While the first output unit 3 a and the second output unit 3 b have been described separately for convenience's sake, as the first output unit 3 a and the second output unit 3 b, a same output apparatus 3 such as that shown in FIG. 1 may be used or different output apparatuses may be used.
Hereinafter, an example of an output by the management system according to the present embodiment will be described. FIG. 3 represents an example of a screen output to the output apparatus 3 according to the present embodiment. The output screen shows an image of a plan view of an entire yard as viewed from above. In addition, on the output screen, a predicted moisture content and a warning are displayed on a single output screen. In this case, on the output screen, bands divided into three tiers are displayed on each pile and, further, numerical values are displayed on the bands. The numerical values indicate, in order from top to bottom, a moisture content of a pile on the day, for three days later, and for seven days later. The bands represent: an assessment of “safe” when the moisture content is less than 10% since a problem is unlikely to occur, an assessment of “caution” when the moisture content is 10% or more and less than 12% since the moisture content may cause clogging in a subsequent process, and an assessment of “danger” when the moisture content is 12% or more since a pile collapse can occur. Furthermore, an “!” mark is displayed in the case of “caution” or, in other words, when the moisture content is 10% or more and less than 12% and a “! ! !” mark is displayed in the case of “danger” or, in other words, when the moisture content is 12% or more. While colors of bands are given dark tints in an order of “danger”, “caution”, and “safe” in FIG. 3 , for example, “danger” may be colored red, “caution” may be colored yellow, and “safe” may be colored green to make assessments of moisture contents more visually recognizable.
For example, with respect to a pile in the top right of the output screen, a moisture content of a material is predicted as being 11.5% (color of “caution” and an “!” mark) on the day, 12.5% (color of “danger” and a “!!!” mark) for three days later, and 13.5% (color of “danger” and a “! ! !” mark) for seven days later. In other words, with respect to the pile, it is shown that clogging can occur in a subsequent step on the day and a pile collapse can occur after three days or later.
In addition, the display of moisture contents described above can be switched to, for example, a display of precipitation and numerical values of precipitation may be displayed on the bands, such as three bands (on the day, three days later, and seven days later in order from top to bottom) colored in green when precipitation is 20 mm, colored in yellow when precipitation is 20 mm or more and less than 50 mm, and colored in red when precipitation is 50 mm or more.
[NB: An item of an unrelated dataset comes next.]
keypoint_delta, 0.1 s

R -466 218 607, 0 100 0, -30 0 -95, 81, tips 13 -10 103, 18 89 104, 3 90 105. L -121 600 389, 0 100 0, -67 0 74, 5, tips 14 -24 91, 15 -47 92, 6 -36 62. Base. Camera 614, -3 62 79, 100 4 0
Furthermore, a “! ! !” mark is displayed in the top-left corner of the pile in the top right of the output screen. The mark means that a pile collapse is highly likely to occur and that the pile requires special care.
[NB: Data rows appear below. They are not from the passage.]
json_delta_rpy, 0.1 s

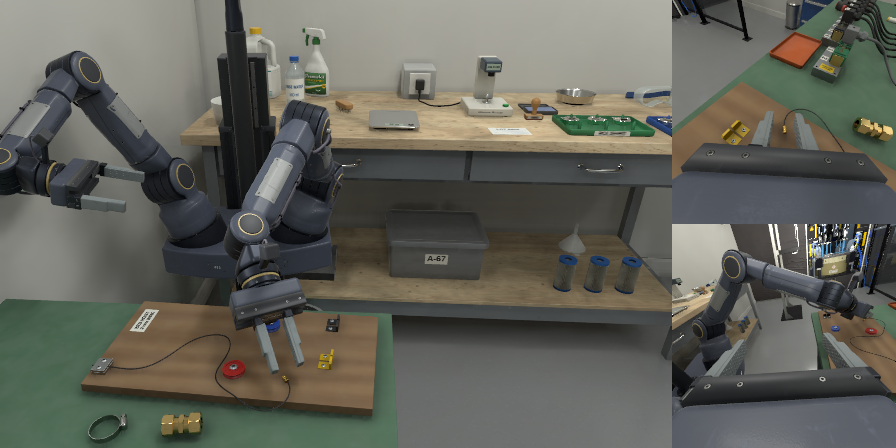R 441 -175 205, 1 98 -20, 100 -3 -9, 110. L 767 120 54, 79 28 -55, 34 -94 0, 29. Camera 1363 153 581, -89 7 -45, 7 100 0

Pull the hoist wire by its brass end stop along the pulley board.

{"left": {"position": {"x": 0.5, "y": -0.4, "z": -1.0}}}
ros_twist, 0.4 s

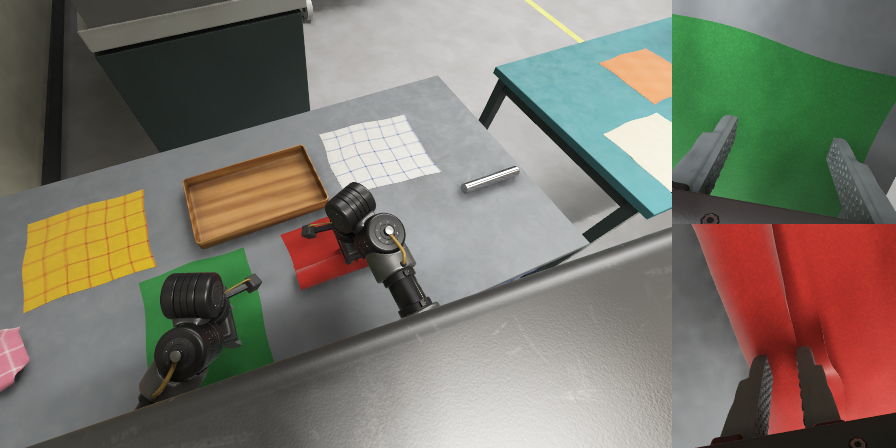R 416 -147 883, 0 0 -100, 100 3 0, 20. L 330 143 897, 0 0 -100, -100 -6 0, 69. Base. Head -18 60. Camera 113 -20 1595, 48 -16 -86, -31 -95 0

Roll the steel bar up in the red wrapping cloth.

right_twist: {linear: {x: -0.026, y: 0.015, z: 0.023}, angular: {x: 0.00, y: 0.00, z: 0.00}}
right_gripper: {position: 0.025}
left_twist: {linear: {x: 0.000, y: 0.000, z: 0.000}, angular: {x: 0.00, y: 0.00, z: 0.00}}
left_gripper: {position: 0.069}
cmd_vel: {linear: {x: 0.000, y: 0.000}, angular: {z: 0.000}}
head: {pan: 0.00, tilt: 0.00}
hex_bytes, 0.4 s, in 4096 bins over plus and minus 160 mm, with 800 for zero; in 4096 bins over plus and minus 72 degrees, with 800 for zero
Today's weather and an accumulated value of predicted precipitation are shown on a right side of the output screen. Three vertically-arranged bands with respect to the accumulated value of predicted precipitation respectively represent the wind speed on the day, the wind speed for three days later, and the wind speed for seven days later in order from top to bottom. In the example of the three-grade assessment described earlier, the bands of the accumulated value of predicted precipitation are also displayed in dark tints in the order of “danger”, “caution”, and “safe”. With respect to the accumulated value of predicted precipitation, thresholds to be criteria of “danger”, “caution”, and “safe” may or may not be changed for each of the same day, three days later, and seven days later.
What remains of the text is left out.